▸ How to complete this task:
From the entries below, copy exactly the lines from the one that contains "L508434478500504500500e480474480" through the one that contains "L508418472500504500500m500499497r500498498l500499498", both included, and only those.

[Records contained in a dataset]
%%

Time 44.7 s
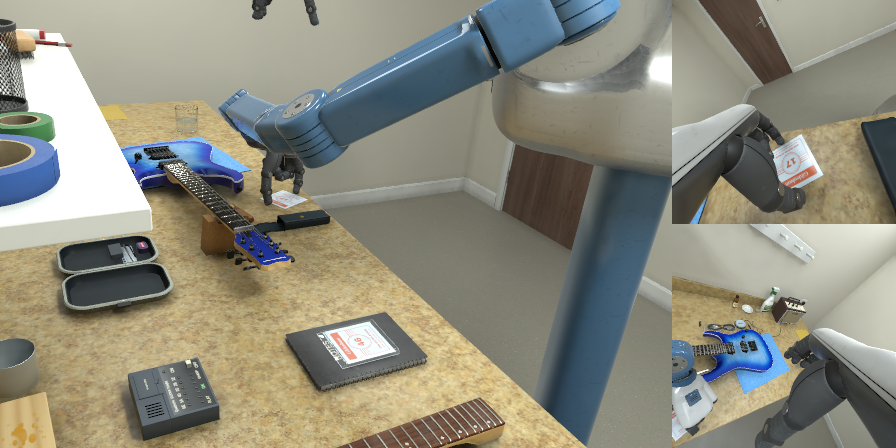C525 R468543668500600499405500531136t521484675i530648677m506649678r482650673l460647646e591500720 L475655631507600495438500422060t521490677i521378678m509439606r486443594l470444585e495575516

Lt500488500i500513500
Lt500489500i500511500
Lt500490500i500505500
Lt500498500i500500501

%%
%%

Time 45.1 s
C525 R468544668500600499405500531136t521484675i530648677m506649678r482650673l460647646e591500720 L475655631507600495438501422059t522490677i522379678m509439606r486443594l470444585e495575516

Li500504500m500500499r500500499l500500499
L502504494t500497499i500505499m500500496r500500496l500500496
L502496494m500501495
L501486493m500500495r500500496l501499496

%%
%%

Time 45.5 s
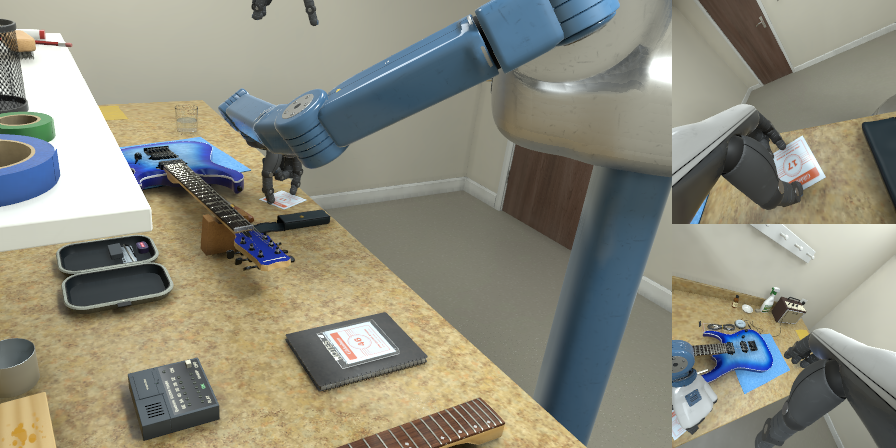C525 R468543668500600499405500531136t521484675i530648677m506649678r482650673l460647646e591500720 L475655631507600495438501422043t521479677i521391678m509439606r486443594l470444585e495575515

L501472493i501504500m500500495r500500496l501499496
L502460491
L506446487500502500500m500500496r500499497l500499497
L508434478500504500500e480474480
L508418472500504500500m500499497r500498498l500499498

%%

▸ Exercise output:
L508434478500504500500e480474480
L508418472500504500500m500499497r500498498l500499498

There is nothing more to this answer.